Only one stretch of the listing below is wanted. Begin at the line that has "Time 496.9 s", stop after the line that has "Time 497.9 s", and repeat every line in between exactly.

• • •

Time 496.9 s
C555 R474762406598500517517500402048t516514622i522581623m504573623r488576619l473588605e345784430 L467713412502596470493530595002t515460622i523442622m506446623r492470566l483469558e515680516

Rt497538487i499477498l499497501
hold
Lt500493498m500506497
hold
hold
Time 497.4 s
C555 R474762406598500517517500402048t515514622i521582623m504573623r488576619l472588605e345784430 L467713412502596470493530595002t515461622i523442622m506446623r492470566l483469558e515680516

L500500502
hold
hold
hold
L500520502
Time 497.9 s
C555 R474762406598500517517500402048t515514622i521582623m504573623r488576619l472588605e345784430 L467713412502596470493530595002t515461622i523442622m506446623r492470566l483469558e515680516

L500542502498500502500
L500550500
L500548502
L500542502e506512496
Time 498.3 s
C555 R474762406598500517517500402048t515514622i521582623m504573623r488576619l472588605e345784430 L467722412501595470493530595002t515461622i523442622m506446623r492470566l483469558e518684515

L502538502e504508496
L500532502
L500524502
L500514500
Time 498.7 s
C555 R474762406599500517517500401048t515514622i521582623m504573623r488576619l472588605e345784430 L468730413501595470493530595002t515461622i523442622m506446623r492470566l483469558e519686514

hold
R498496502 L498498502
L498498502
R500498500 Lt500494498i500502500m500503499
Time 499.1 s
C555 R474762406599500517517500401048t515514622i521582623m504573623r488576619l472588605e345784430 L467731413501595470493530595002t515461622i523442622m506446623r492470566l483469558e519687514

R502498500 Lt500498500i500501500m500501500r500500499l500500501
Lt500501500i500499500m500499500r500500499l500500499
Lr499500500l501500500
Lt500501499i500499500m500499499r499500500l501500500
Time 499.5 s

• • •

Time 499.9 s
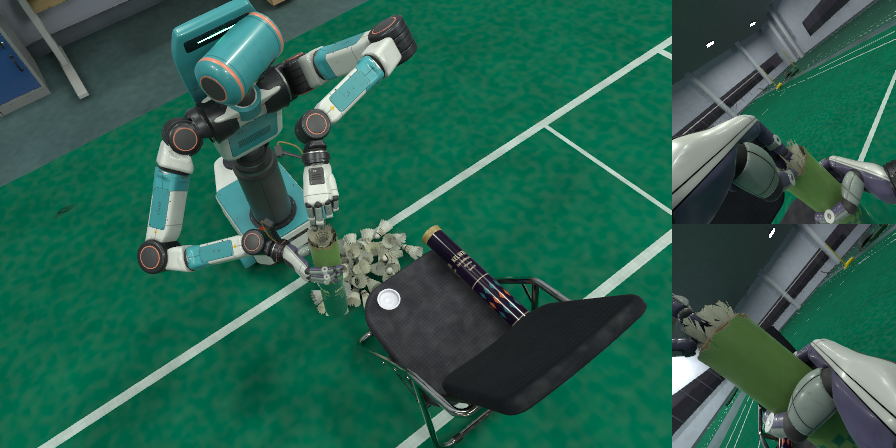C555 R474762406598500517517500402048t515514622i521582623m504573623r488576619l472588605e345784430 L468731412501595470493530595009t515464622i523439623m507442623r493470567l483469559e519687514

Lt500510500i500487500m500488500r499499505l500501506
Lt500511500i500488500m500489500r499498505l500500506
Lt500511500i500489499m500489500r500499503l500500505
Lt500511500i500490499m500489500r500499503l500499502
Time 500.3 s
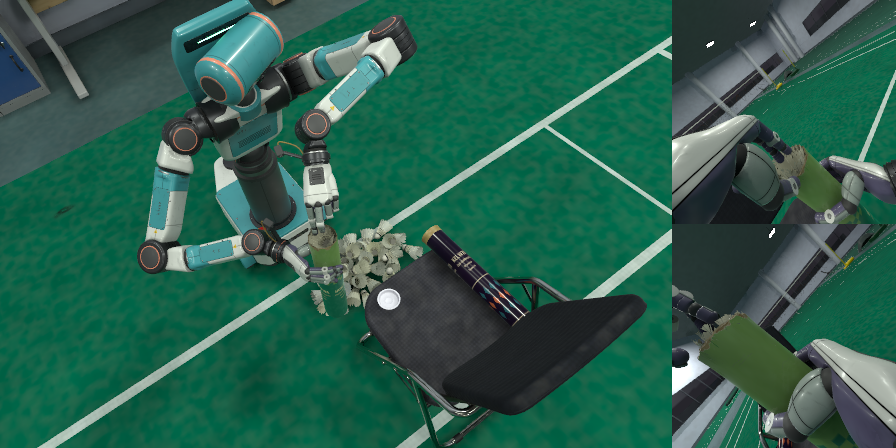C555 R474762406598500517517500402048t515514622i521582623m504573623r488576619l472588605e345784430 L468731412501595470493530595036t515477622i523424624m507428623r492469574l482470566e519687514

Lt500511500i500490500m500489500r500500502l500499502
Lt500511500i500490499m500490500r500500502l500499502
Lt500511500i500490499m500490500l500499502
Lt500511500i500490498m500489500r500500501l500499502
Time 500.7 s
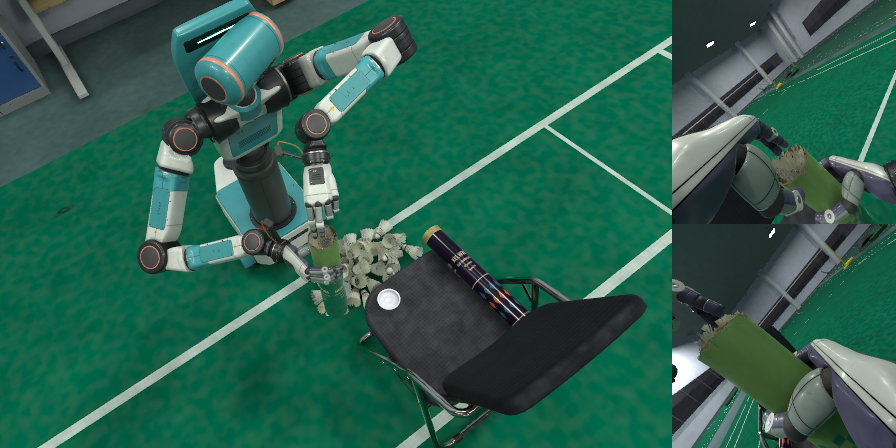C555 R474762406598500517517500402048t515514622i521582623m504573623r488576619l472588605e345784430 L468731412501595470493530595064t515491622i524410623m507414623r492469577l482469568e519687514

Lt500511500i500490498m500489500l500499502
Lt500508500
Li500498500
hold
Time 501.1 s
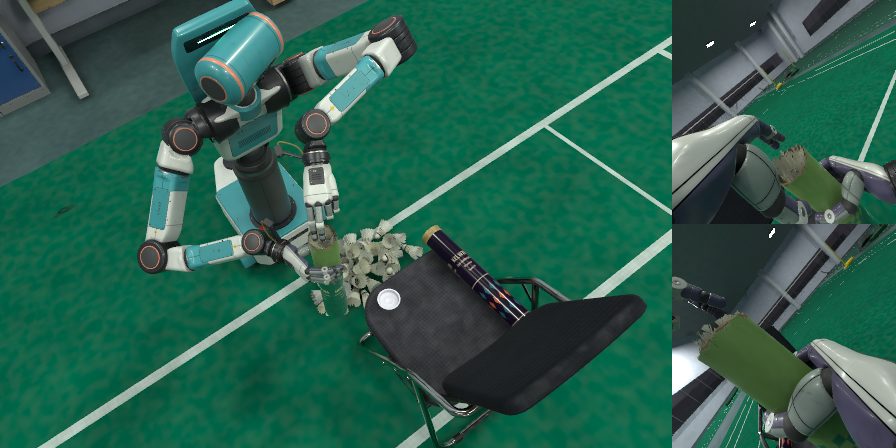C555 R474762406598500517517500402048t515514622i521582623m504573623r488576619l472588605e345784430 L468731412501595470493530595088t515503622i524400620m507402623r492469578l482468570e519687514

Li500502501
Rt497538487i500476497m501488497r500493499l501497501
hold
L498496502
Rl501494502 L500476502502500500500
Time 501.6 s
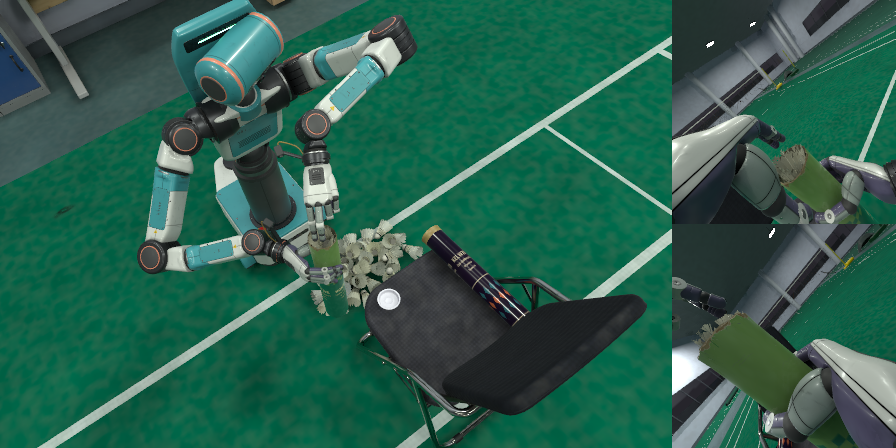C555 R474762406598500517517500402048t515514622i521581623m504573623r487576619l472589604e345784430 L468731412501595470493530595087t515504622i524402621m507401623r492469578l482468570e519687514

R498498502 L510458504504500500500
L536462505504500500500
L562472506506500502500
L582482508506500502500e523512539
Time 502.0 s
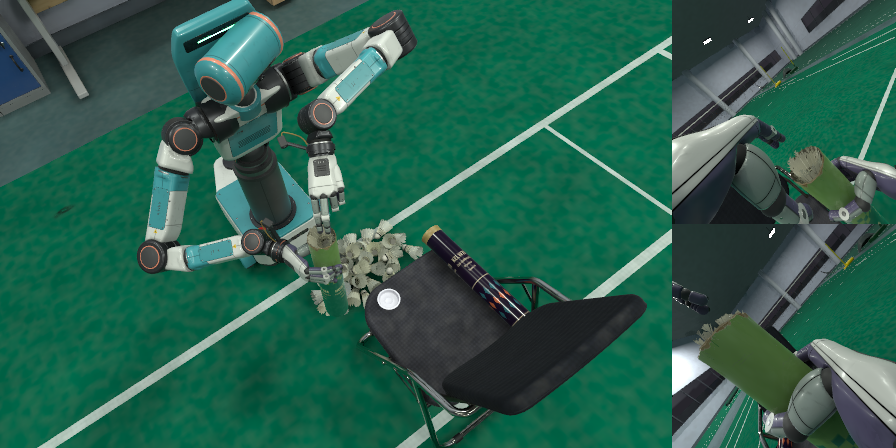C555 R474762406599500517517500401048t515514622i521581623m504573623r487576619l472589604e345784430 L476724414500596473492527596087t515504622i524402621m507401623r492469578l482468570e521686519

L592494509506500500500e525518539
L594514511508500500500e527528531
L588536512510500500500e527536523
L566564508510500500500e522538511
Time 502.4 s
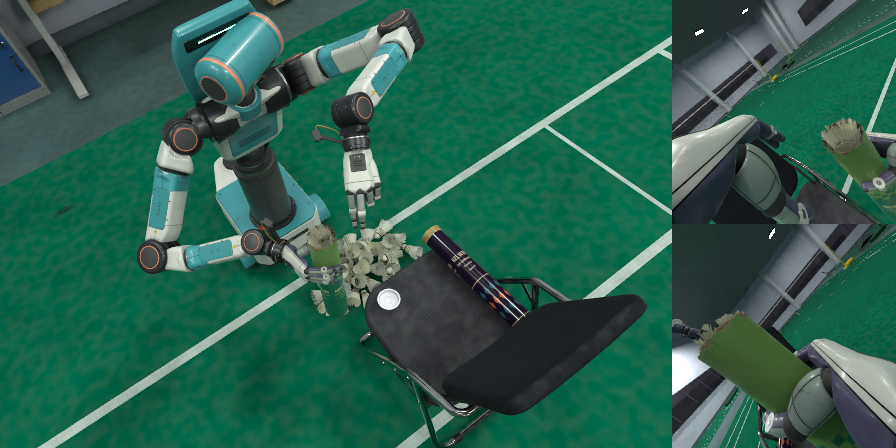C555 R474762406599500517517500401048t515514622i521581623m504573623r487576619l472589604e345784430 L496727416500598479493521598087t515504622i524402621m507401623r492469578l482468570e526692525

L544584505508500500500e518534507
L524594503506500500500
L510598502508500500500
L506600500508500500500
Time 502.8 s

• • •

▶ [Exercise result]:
Time 496.9 s
C555 R474762406598500517517500402048t516514622i522581623m504573623r488576619l473588605e345784430 L467713412502596470493530595002t515460622i523442622m506446623r492470566l483469558e515680516

Rt497538487i499477498l499497501
hold
Lt500493498m500506497
hold
hold
Time 497.4 s
C555 R474762406598500517517500402048t515514622i521582623m504573623r488576619l472588605e345784430 L467713412502596470493530595002t515461622i523442622m506446623r492470566l483469558e515680516

L500500502
hold
hold
hold
L500520502
Time 497.9 s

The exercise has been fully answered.